Program Address Space

The figure below depicts the classical address space of a program:

There a typically 4 regions:

• Stack: local variables inside functions, grows downwards
• Heap: space requested for dynamic data via malloc(), resizes dynamically, grows upwards
• Static data: variables declared outside functions, does not grow or shrink. Loaded when program starts, can be modified
• code: loaded when program starts, does not change
• 0x0000 0000 is reserved and unwriteable/unreadable, so the program crashes on null pointer access.

Storage Duration

Objects have a storage duration that determines their lifetime. There are four storage duration available in C: automatic, static, thread, allocated. We won't cover thread storage duration here.

Automatic

Basically anything you declared within a block or a function has automatic storage, which means their lifetimes begins when the block in which they're declared begins execution, and ends when execution of the block ends.

If the block is entered recursively, new objects will be created each time and have their own storage.

Static

Objects declared in file scope have static storage duration. The lifetime of these objects is the entire duration of the program and their stored value is initialized only once prior to main function.

Allocated

Allocated storage is allocated and deallocated through library functions on requests, using dynamic memory allocation functions.

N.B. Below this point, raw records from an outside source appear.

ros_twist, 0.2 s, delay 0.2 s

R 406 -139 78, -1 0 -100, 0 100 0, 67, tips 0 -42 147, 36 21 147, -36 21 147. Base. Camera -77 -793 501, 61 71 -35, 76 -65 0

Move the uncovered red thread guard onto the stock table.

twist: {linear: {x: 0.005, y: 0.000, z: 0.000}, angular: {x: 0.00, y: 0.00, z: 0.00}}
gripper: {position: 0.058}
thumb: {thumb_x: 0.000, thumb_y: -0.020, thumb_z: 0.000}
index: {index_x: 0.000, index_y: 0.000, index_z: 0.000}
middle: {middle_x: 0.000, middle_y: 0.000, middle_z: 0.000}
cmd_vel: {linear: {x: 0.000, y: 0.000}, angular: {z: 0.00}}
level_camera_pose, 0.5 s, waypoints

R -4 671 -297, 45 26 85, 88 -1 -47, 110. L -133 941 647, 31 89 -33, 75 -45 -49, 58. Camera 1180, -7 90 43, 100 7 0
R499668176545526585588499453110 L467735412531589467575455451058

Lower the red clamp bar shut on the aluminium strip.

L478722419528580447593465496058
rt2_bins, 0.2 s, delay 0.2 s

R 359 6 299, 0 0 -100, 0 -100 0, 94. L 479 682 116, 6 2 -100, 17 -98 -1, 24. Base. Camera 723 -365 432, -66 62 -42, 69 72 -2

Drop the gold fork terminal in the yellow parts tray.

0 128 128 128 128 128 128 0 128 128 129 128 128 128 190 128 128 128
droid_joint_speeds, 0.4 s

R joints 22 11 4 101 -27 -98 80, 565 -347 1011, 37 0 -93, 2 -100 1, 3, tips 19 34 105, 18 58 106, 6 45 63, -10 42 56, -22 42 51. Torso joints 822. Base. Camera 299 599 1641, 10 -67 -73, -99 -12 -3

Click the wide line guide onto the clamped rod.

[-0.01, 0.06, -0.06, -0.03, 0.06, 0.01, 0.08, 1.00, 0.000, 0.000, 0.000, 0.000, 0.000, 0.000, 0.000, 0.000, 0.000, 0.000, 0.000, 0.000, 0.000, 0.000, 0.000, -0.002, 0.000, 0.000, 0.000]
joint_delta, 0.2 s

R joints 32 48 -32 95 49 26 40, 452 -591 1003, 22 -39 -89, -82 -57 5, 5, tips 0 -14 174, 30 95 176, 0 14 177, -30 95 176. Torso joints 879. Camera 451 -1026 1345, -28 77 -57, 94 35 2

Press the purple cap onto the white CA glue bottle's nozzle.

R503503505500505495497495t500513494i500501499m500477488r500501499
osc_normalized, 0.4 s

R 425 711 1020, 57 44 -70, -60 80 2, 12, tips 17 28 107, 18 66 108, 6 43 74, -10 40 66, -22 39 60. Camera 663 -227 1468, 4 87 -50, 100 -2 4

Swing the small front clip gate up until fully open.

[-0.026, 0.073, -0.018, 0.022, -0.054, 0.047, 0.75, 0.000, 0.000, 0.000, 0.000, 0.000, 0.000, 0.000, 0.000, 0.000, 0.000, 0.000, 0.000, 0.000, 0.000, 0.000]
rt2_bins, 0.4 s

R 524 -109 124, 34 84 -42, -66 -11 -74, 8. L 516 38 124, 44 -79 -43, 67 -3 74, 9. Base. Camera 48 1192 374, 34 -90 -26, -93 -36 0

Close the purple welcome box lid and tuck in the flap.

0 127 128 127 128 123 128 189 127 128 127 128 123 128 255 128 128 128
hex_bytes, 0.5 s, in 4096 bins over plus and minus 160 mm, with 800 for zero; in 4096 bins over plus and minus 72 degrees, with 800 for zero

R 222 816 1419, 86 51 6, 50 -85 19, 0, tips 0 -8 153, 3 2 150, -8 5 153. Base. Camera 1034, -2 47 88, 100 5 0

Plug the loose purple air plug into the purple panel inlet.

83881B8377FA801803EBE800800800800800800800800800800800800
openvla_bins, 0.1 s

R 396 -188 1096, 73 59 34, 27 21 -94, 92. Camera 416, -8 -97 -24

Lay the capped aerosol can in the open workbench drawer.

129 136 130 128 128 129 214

A concrete example of these storage durations:

#include <stdio.h>
#include <stdlib.h>

/* static storage duration */
int A;

int main(void)
{
    printf("&A = %p\n", (void*)&A);

    /* automatic storage duration */
    int A = 1;   // hides global A
    printf("&A = %p\n", (void*)&A);

    /* allocated storage duration */
    int *ptr_1 = malloc(sizeof(int));   /* start allocated storage duration */
    printf("address of int in allocated memory = %p\n", (void*)ptr_1);
    free(ptr_1);                        /* stop allocated storage duration  */
}

Dynamic Memory Allocation

C supports function for heap management:

• malloc: allocate a block of uninitialized memory
• calloc: allocate a block of zeroed memory
• free: free previously allocated block of memory
• realloc: change size of previously allocated block (careful - it might move!)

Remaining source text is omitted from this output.